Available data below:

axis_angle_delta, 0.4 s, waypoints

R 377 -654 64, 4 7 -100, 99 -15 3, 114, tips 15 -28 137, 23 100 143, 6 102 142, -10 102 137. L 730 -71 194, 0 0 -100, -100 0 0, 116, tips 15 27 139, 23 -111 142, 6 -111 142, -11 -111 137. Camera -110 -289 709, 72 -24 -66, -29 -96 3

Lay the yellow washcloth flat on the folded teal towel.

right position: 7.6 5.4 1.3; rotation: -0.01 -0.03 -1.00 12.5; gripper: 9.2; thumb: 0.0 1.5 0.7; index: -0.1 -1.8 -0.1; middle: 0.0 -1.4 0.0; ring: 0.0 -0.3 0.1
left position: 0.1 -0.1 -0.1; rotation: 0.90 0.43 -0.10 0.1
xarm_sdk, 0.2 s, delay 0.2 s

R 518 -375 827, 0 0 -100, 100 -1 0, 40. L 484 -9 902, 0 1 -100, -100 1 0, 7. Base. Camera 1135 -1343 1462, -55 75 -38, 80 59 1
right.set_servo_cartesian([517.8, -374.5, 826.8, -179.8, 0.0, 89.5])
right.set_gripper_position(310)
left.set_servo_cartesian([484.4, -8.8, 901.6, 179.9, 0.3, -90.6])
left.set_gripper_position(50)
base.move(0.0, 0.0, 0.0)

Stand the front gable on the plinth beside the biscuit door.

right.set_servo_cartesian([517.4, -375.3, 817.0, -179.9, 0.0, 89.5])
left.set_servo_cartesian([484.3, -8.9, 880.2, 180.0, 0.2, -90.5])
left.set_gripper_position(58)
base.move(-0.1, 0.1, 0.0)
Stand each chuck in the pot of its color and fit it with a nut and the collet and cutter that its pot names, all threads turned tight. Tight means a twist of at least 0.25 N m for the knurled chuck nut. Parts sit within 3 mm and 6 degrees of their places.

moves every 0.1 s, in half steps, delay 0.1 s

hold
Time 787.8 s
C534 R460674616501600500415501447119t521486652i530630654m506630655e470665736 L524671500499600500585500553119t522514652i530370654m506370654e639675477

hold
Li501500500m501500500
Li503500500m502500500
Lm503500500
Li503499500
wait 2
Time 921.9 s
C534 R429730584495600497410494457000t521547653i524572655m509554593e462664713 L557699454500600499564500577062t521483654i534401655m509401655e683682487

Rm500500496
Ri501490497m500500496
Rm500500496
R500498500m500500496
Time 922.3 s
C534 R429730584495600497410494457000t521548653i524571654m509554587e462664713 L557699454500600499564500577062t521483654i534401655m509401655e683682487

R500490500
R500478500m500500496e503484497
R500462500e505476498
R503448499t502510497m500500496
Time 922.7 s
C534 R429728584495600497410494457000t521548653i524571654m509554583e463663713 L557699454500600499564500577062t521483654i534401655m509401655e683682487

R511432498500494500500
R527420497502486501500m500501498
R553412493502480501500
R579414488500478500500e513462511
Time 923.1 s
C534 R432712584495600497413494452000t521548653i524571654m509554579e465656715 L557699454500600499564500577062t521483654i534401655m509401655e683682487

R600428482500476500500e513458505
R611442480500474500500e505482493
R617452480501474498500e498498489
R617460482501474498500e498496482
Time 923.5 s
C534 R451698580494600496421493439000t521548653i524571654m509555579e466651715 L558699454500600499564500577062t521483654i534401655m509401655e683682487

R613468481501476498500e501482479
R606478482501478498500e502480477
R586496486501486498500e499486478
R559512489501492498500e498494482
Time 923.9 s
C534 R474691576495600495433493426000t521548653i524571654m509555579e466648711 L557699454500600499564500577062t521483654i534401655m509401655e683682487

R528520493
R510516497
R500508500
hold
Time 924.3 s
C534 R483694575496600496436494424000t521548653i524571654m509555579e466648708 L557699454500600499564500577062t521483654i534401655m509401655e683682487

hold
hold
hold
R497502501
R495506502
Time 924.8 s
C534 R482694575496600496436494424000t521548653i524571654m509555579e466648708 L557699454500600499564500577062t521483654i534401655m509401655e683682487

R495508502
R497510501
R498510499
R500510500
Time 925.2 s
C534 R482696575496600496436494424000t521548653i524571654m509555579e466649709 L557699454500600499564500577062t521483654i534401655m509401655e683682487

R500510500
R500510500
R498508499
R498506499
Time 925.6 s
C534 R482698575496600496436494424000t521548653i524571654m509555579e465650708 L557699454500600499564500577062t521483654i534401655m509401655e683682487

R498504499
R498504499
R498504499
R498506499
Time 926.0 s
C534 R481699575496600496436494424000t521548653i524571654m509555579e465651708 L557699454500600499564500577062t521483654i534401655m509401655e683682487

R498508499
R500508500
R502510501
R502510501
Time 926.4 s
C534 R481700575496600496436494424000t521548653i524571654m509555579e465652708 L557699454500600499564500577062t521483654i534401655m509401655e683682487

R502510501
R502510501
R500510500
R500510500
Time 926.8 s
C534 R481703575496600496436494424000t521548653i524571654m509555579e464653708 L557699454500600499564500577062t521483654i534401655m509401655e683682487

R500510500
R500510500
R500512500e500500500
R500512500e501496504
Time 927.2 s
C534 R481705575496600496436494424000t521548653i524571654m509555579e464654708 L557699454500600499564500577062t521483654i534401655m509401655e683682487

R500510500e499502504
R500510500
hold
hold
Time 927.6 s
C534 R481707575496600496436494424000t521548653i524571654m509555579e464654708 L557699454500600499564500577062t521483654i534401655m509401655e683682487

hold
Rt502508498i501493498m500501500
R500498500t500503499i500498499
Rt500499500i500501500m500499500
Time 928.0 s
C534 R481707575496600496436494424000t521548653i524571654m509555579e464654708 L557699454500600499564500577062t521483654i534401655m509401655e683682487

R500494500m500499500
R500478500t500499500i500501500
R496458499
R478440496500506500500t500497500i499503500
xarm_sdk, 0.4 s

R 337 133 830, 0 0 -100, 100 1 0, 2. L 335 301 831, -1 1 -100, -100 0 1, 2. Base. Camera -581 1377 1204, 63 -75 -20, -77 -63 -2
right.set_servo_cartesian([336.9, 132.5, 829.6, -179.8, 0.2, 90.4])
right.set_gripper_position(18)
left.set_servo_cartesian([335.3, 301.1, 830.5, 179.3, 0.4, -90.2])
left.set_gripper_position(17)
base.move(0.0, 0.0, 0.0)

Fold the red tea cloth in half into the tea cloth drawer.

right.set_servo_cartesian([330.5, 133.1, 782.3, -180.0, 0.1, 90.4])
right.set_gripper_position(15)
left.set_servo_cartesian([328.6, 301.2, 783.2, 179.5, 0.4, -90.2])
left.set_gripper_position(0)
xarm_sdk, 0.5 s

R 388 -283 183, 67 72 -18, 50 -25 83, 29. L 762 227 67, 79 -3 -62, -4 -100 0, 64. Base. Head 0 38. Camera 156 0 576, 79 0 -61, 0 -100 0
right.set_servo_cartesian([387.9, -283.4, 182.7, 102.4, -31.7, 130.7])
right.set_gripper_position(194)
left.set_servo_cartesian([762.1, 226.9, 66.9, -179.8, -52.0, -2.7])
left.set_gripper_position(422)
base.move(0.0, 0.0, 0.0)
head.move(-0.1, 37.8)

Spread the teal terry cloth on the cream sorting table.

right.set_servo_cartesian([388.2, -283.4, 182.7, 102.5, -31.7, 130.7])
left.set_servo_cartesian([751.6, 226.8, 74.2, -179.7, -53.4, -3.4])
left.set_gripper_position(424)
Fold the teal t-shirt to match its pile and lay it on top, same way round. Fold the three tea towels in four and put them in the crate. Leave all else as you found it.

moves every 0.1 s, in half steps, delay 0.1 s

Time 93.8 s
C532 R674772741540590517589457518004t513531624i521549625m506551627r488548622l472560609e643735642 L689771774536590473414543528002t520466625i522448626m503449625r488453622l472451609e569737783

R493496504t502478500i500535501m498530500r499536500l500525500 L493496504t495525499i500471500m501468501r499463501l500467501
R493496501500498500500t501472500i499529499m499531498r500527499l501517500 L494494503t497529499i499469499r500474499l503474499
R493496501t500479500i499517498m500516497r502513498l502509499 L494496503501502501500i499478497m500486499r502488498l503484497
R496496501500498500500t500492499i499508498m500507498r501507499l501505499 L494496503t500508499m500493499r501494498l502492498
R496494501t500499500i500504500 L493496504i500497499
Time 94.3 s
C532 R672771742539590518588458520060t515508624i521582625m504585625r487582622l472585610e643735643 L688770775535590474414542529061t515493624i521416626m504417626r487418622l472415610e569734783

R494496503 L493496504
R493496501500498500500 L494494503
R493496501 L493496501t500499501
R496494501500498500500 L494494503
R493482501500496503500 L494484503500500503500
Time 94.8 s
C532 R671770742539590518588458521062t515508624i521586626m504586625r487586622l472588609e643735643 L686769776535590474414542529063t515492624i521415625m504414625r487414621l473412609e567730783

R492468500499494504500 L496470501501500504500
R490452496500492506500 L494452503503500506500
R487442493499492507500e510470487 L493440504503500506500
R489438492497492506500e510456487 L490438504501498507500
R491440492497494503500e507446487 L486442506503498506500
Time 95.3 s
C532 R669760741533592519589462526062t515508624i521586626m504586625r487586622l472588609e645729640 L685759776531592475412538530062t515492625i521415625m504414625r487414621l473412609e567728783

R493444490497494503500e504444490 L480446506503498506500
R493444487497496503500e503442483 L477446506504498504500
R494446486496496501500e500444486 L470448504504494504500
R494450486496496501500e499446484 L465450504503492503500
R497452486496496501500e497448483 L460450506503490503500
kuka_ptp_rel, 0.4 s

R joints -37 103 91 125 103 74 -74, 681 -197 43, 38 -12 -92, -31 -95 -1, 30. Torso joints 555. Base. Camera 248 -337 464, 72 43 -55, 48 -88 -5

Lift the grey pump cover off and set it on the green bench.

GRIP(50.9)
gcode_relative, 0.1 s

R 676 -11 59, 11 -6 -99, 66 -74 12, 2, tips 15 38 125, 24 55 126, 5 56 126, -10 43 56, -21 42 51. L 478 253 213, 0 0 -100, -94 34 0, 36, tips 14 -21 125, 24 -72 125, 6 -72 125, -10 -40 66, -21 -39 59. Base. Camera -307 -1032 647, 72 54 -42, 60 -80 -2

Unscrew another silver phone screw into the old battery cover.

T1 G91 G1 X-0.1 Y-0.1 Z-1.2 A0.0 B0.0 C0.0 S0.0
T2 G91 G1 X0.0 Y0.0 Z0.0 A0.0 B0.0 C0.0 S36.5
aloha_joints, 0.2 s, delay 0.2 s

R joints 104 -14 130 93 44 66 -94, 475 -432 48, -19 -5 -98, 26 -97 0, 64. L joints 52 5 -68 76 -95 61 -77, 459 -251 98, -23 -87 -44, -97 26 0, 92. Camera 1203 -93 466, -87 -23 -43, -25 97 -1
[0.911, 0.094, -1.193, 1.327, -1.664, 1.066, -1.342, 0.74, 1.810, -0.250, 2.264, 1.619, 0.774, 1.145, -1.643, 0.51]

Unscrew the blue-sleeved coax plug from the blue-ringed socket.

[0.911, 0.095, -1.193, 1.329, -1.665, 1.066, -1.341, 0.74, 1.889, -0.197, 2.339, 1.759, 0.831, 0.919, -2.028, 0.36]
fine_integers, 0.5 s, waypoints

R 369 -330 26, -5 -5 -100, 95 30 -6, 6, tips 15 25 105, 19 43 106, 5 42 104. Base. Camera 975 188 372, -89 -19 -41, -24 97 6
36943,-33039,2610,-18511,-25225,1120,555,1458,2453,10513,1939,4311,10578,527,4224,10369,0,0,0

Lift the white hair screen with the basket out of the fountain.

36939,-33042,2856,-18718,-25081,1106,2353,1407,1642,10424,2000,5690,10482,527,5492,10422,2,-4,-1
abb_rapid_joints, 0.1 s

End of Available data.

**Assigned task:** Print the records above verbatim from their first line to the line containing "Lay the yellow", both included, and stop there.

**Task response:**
axis_angle_delta, 0.4 s, waypoints

R 377 -654 64, 4 7 -100, 99 -15 3, 114, tips 15 -28 137, 23 100 143, 6 102 142, -10 102 137. L 730 -71 194, 0 0 -100, -100 0 0, 116, tips 15 27 139, 23 -111 142, 6 -111 142, -11 -111 137. Camera -110 -289 709, 72 -24 -66, -29 -96 3

Lay the yellow washcloth flat on the folded teal towel.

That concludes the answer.